Immunité de droit public et décisions politiques par les municipalités

Par Francis Hemmings
Hemmings avocat inc.

Dans un long jugement (Québec (Ville de) c. Équipements Emu ltée, 2015 QCCA 1344), la Cour d’appel revient sur la responsabilité des municipalités pour leurs décisions opérationnelles. Cette décision permet de mieux distinguer ce qu’est une décision politique, d’une décision opérationnelle. Plus précisément, elle permet de mieux circonscrire l’immunité relative de droit public liée à la prise de décisions politiques. Elle constitue également une décision très importante pour de nombreux autres dossiers devant les tribunaux du district de Québec.

Contexte
Dans cette affaire, la Cour d’appel traite de trois demandes d’appel simultanément.
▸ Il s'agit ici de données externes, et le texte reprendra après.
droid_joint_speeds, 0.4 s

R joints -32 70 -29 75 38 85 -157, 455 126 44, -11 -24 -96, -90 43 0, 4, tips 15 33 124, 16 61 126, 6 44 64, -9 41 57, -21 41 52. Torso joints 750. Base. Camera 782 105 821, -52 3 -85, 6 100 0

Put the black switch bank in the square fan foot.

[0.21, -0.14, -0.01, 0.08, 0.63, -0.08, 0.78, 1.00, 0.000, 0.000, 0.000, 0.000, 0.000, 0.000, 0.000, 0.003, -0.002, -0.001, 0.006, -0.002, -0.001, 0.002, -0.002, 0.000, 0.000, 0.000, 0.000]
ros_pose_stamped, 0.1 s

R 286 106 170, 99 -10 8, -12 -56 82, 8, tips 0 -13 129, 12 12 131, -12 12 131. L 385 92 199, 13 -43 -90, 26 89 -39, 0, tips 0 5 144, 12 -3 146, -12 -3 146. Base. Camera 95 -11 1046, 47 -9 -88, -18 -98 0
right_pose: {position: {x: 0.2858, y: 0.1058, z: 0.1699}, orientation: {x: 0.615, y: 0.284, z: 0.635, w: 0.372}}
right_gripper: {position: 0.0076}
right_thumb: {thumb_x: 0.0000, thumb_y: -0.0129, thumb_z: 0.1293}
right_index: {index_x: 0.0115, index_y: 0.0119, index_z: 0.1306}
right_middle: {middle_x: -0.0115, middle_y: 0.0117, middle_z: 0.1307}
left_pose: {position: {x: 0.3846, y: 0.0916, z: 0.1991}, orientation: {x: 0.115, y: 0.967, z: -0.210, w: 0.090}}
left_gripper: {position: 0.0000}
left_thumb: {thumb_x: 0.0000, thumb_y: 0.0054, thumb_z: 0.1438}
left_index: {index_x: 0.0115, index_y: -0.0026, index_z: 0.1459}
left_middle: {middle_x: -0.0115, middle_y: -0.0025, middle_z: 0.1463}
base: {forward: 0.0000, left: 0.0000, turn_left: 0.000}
Mais il y a plus. Une cinquantaine de causes en Cour du Québec et une vingtaine en Cour supérieure sont basées sur des faits très similaires, en lien principalement avec des débordements de la rivière Lorette (« Rivière »). La ville de Québec (« Ville ») est poursuivie pour ne pas avoir pris les moyens adéquats pour prévenir des inondations les 11 et 12 septembre 2003, 9 et 10 septembre 2004, 30 et 31 mai 2005, 25 et 26 septembre 2005.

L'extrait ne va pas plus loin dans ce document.